For string input, the library supports UTF-8, UTF-16, UTF-32 encodings and several string types, including std::basic_string, std::basic_string_view, null-terminated strings of any char type: char, char8_t, char16_t, char32_t, or wchar_t.

Installation

The simplest way is to use two amalgamated files: url.h and url.cpp. You can download them from releases page, or if you have installed Python, then generate them by running tools/amalgamate.sh script (tools/amalgamate.bat on Windows). The files will be created in the single_include/upa directory.

CMake

The library can be built and installed using CMake 3.13 or later. To build and install to default directory (usualy /usr/local on Linux) run following commands:

cmake -B build -DURL_BUILD_TESTS=OFF
cmake --build build
cmake --install build

If ICU is installed in a non-default directory, then specify -DICU_ROOT=<ICU directory> parameter in the first command.

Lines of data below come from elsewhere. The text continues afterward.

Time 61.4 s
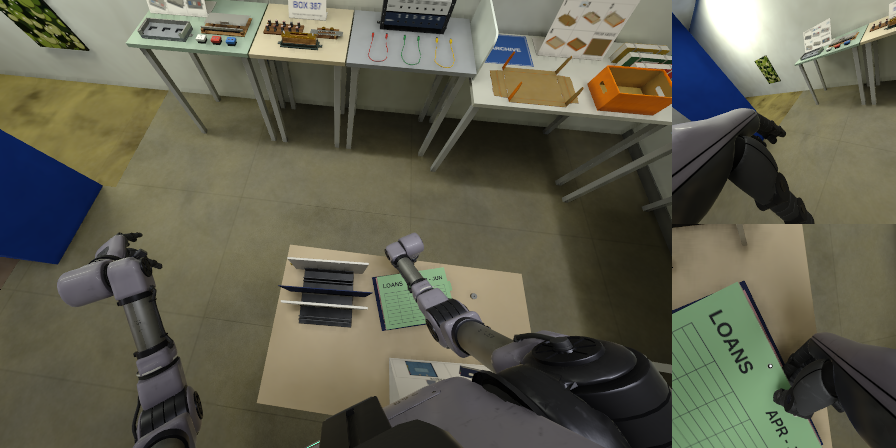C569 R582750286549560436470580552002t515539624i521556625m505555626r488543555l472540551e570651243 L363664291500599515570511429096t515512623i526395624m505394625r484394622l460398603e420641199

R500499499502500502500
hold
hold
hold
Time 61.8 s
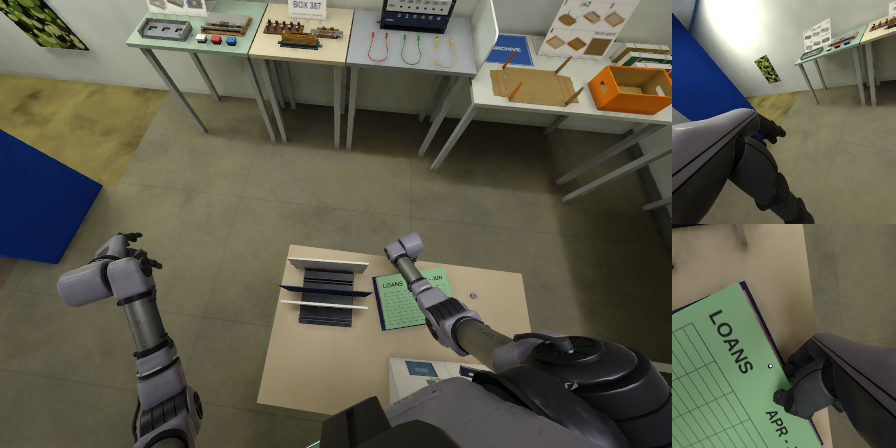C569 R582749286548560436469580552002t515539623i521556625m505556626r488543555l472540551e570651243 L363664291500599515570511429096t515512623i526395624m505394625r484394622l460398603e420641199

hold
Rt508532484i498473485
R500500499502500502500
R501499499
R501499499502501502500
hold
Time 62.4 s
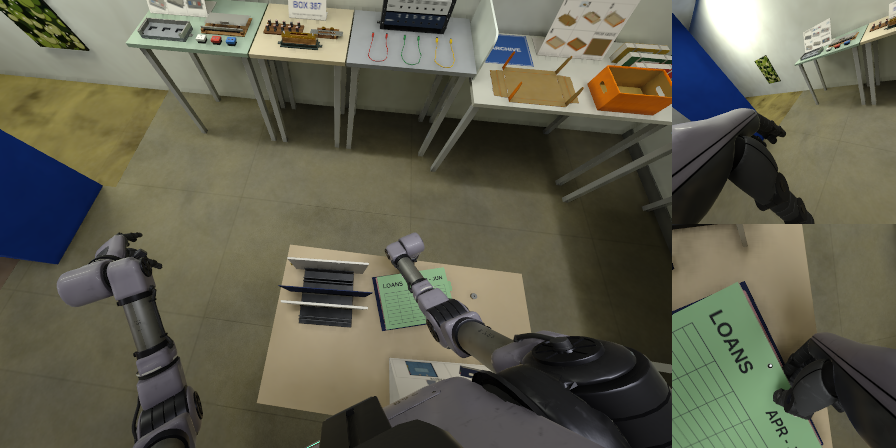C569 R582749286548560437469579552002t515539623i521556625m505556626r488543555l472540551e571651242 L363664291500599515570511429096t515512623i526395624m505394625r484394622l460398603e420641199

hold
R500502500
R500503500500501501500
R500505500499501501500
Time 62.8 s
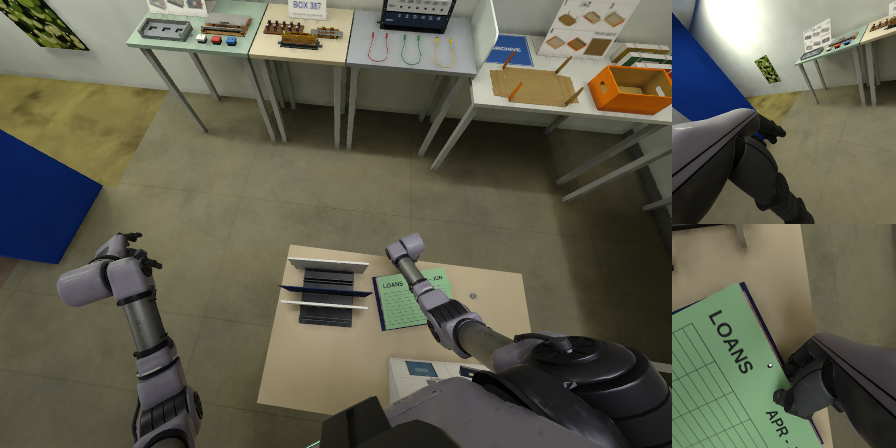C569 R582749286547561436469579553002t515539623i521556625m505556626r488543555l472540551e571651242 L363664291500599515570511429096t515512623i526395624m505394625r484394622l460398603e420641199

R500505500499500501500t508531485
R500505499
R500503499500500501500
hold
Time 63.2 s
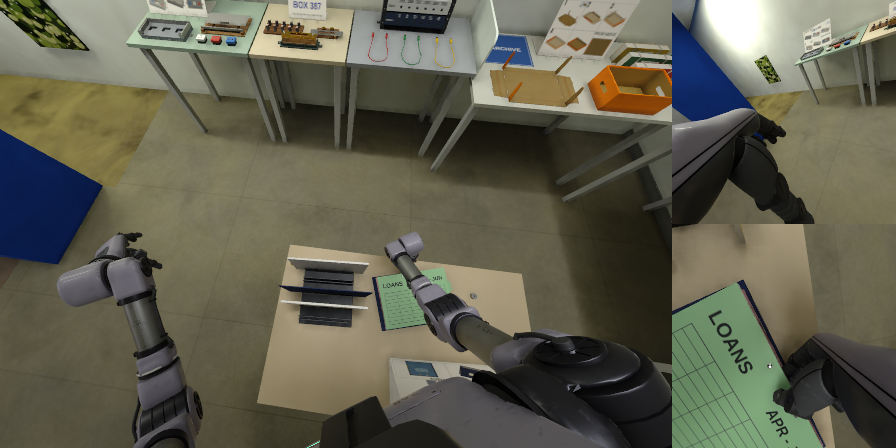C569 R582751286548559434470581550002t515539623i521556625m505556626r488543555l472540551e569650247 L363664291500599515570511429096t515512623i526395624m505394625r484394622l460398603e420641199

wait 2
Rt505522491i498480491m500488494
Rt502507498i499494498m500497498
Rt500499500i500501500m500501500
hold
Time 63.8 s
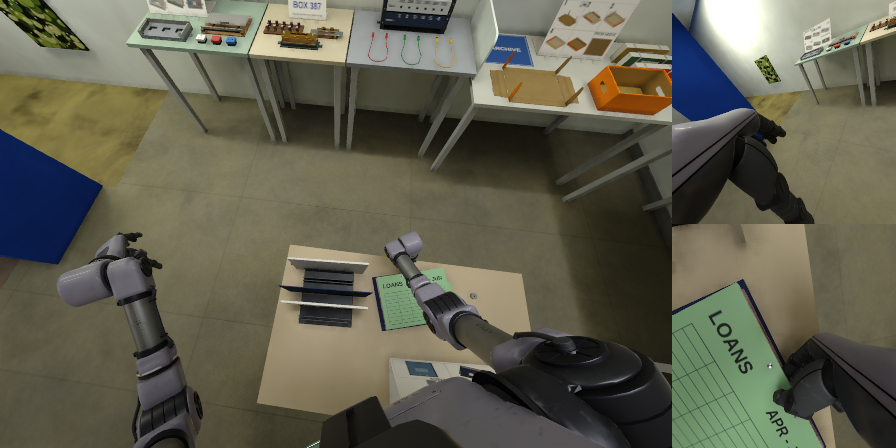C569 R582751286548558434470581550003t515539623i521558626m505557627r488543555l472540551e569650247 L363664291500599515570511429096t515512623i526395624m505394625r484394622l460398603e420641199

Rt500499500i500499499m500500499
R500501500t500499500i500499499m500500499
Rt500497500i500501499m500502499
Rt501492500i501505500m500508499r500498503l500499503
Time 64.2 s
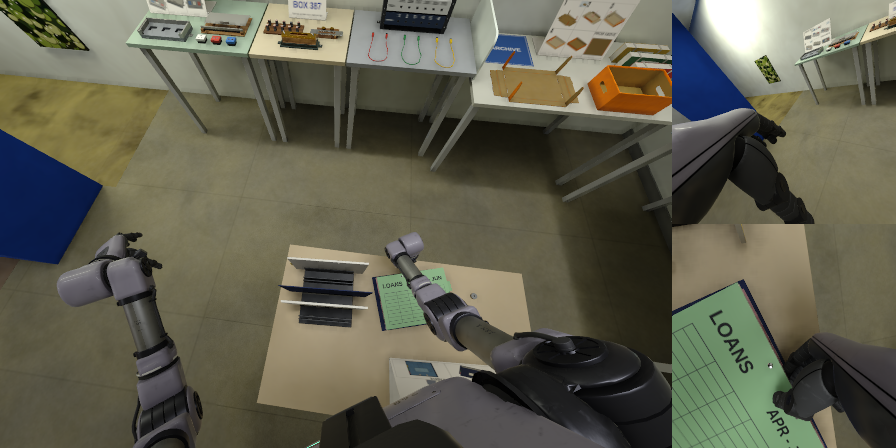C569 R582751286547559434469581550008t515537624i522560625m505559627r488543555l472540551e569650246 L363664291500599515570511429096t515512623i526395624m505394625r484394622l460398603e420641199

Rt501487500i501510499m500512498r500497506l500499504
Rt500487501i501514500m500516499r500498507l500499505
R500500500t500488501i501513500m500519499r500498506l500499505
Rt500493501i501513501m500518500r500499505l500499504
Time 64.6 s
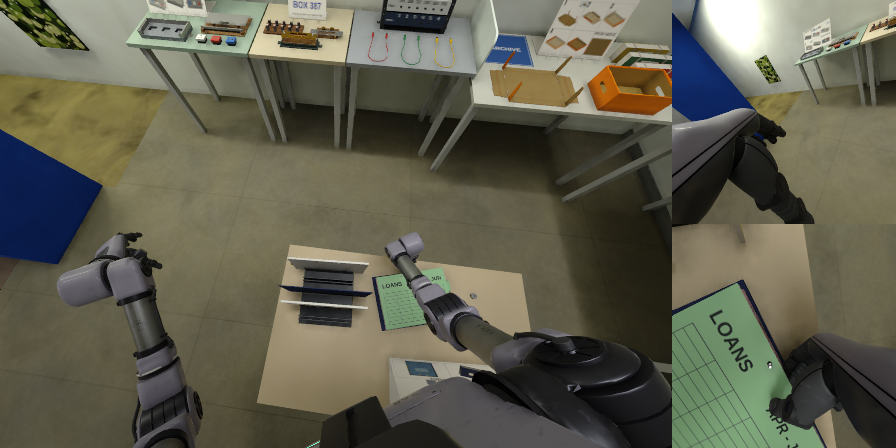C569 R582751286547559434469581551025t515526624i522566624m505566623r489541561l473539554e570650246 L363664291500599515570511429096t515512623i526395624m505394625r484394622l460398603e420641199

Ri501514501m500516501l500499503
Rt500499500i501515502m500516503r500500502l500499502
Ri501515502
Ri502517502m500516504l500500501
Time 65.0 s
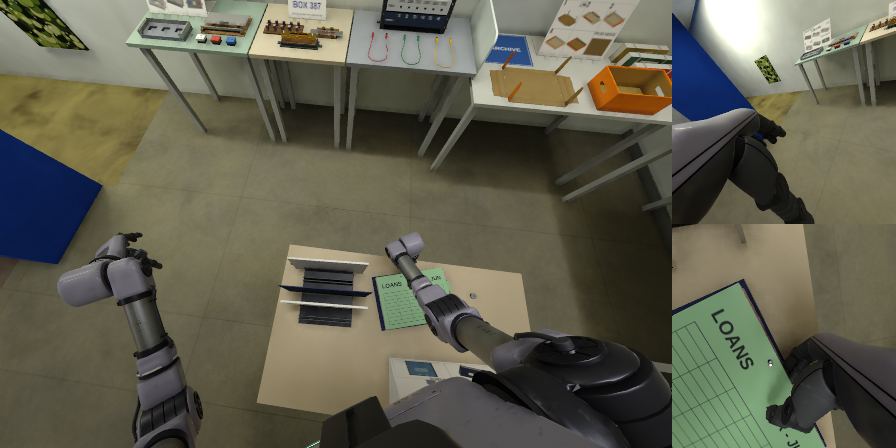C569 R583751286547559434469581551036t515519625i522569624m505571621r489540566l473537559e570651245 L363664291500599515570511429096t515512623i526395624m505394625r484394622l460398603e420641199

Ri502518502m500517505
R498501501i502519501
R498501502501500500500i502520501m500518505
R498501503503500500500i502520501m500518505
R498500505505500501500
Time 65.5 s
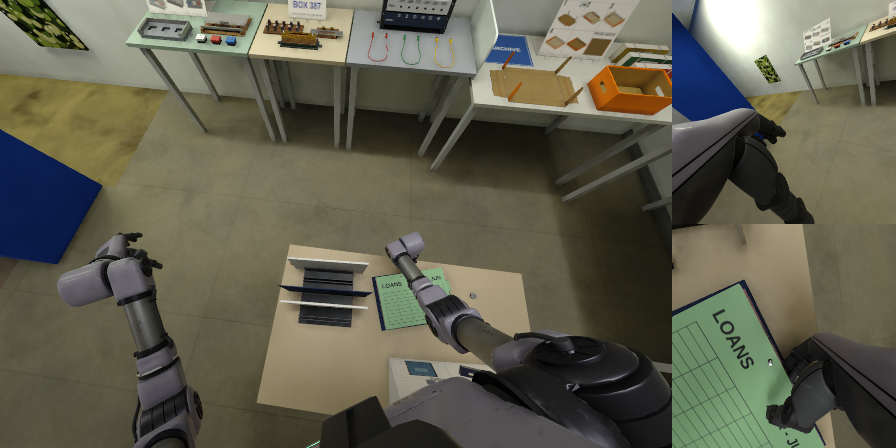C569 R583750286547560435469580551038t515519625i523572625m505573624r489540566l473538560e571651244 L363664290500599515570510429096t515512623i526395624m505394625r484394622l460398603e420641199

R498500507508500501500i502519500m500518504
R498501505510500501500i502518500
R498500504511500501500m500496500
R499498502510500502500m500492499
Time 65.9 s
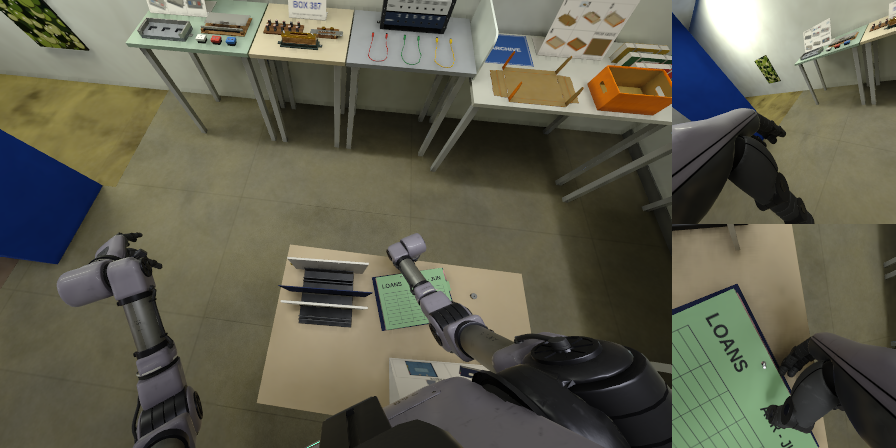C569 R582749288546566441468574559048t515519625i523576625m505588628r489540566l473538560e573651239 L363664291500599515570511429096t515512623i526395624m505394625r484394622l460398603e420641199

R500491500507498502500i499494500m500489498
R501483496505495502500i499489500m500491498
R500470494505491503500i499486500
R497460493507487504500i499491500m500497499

To use library add find_package(upa REQUIRED) and link to upa::url target in your CMake project:

find_package(upa REQUIRED)
...
target_link_libraries(exe-target PRIVATE upa::url)

Embedding

The entire library source tree can be placed in subdirectory (say url/) of your project and then included in it with add_subdirectory():

add_subdirectory(url)
...
target_link_libraries(exe-target PRIVATE upa::url)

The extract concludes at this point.